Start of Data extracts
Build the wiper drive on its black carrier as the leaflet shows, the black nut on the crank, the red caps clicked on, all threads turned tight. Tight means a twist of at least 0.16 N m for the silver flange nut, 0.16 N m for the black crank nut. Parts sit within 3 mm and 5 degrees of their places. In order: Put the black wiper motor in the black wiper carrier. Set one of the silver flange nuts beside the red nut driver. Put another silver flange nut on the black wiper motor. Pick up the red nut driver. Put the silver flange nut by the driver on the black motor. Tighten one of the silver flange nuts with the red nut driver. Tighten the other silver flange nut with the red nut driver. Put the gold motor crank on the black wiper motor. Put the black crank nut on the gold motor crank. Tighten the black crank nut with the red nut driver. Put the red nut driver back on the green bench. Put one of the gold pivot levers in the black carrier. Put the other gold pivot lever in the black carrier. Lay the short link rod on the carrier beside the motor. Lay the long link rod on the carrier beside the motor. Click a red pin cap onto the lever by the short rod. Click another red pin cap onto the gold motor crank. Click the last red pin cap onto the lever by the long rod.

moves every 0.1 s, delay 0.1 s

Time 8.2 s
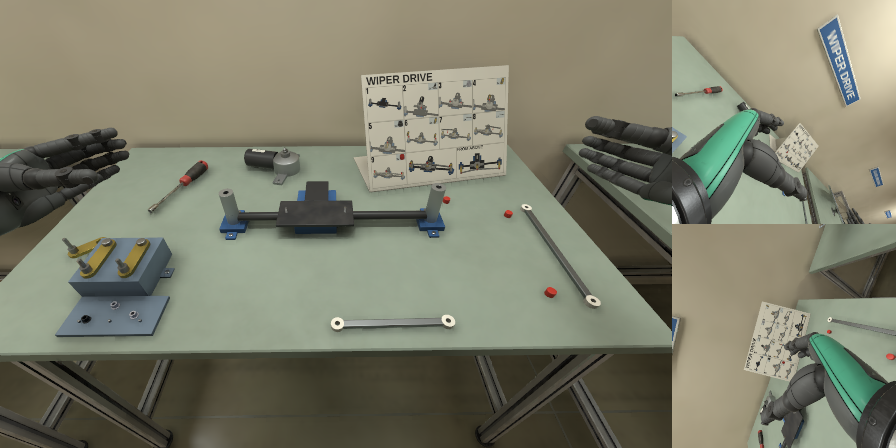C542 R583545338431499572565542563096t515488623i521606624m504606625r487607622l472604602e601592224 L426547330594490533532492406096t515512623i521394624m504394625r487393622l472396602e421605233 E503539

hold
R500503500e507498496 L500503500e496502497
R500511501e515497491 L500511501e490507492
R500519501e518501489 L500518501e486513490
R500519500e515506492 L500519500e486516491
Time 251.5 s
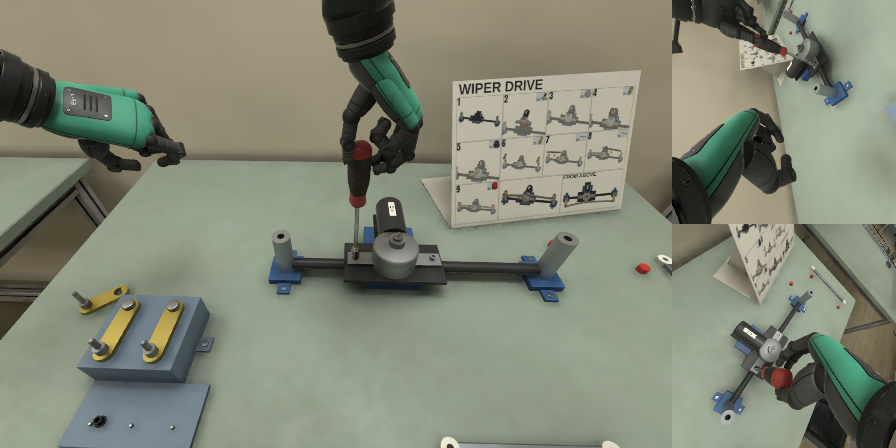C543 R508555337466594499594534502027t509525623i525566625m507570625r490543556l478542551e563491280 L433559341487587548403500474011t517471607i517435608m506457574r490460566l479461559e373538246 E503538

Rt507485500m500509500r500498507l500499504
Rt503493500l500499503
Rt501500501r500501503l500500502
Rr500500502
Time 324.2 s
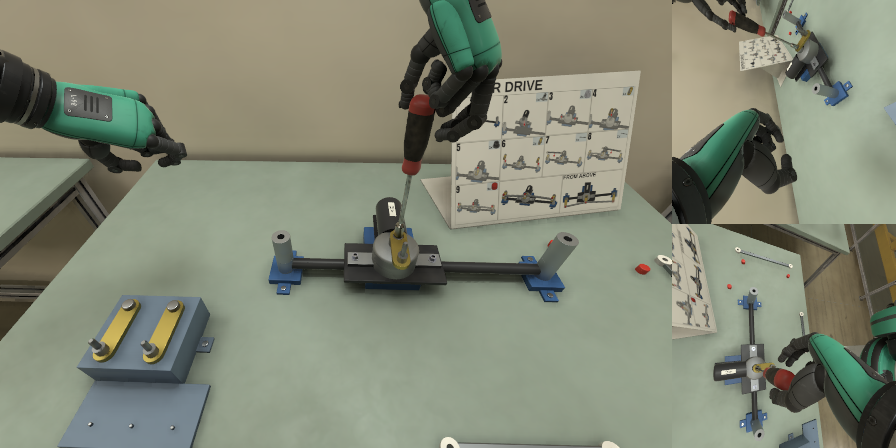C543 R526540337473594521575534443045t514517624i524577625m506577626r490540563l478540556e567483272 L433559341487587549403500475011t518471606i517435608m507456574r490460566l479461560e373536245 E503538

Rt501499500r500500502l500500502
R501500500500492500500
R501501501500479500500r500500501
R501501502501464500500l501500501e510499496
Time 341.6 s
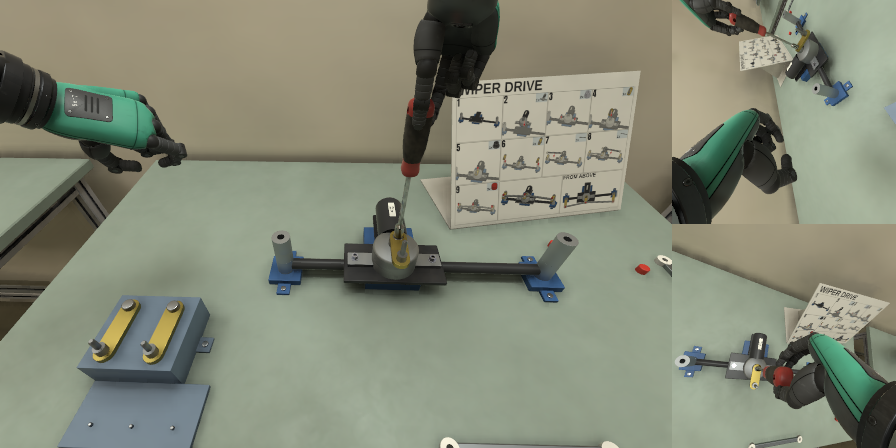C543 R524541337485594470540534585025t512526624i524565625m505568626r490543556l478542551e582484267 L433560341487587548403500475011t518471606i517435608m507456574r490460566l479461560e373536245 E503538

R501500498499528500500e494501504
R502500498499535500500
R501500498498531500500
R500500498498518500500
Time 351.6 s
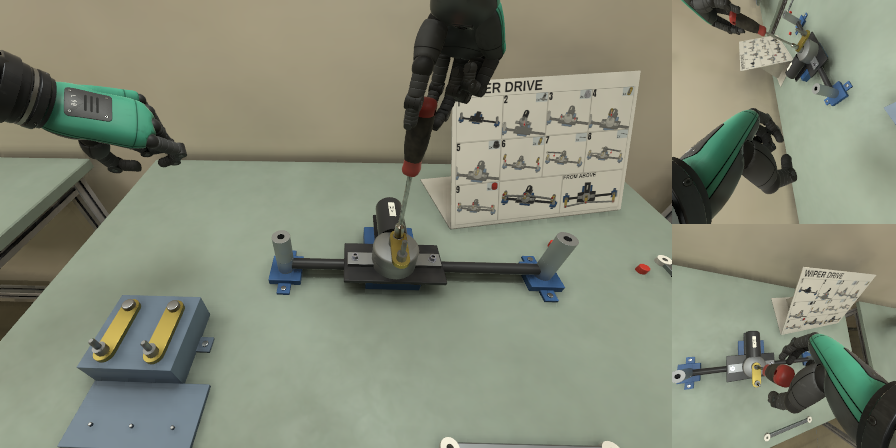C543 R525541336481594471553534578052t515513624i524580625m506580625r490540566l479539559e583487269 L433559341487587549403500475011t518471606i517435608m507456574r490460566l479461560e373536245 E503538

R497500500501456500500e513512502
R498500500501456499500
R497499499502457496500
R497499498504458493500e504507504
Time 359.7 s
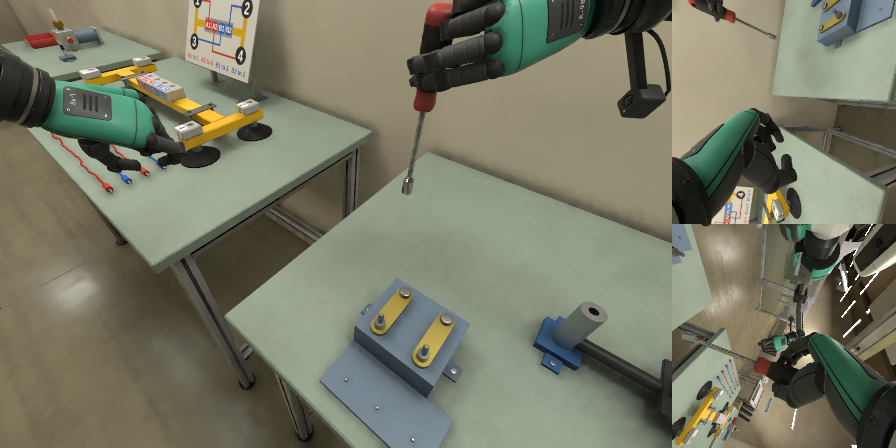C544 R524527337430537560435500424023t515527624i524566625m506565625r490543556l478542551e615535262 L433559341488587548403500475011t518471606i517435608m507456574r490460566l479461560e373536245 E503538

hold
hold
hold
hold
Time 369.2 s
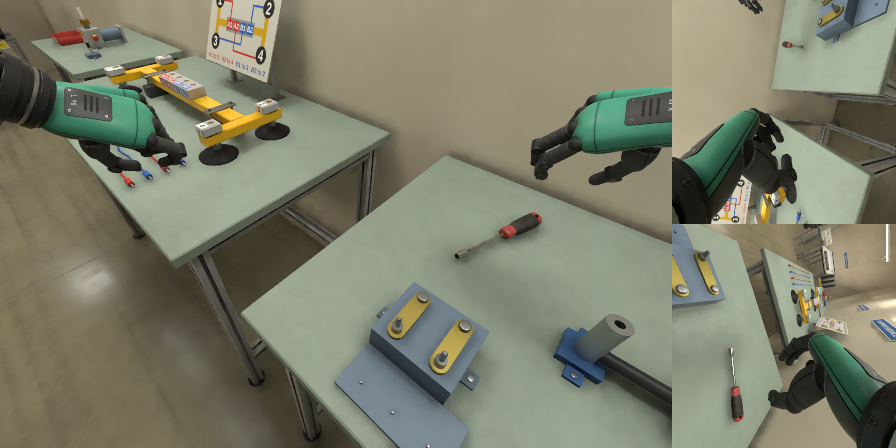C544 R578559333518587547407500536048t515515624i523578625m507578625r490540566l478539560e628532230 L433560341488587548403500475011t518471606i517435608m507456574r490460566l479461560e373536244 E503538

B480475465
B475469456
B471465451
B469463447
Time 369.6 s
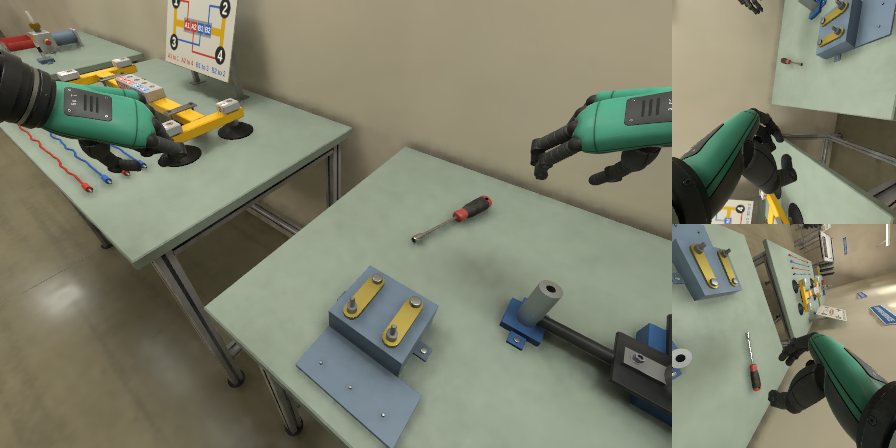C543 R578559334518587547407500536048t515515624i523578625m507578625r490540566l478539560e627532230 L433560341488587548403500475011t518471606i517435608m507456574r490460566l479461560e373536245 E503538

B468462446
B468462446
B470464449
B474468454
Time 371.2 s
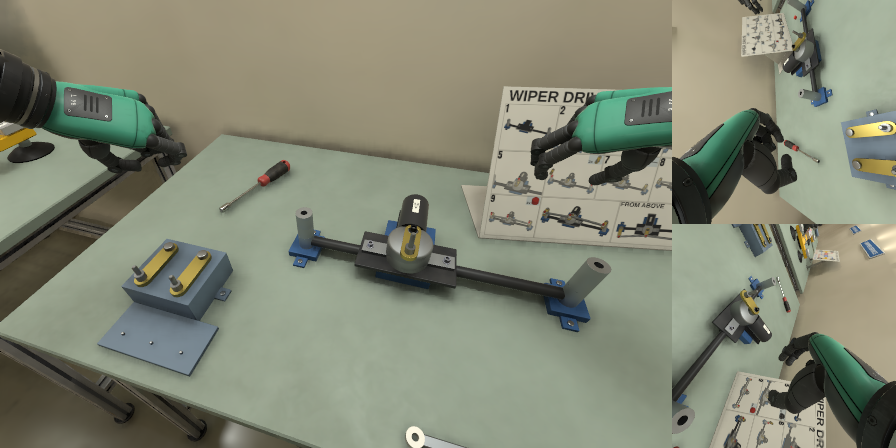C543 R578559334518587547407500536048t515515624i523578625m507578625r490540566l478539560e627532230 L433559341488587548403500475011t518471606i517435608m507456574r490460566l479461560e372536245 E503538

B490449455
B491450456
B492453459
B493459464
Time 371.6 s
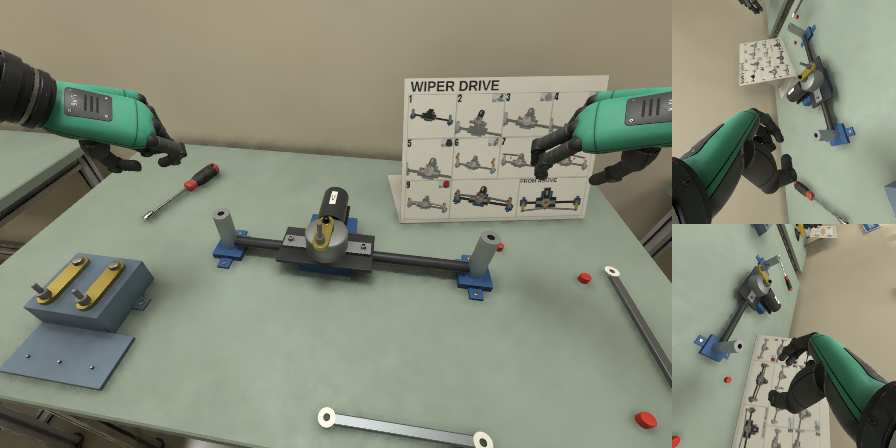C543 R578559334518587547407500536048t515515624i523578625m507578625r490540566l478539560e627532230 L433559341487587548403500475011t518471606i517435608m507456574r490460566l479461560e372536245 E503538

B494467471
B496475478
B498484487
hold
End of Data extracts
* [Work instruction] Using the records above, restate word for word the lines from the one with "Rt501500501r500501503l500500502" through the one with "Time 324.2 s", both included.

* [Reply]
Rt501500501r500501503l500500502
Rr500500502
Time 324.2 s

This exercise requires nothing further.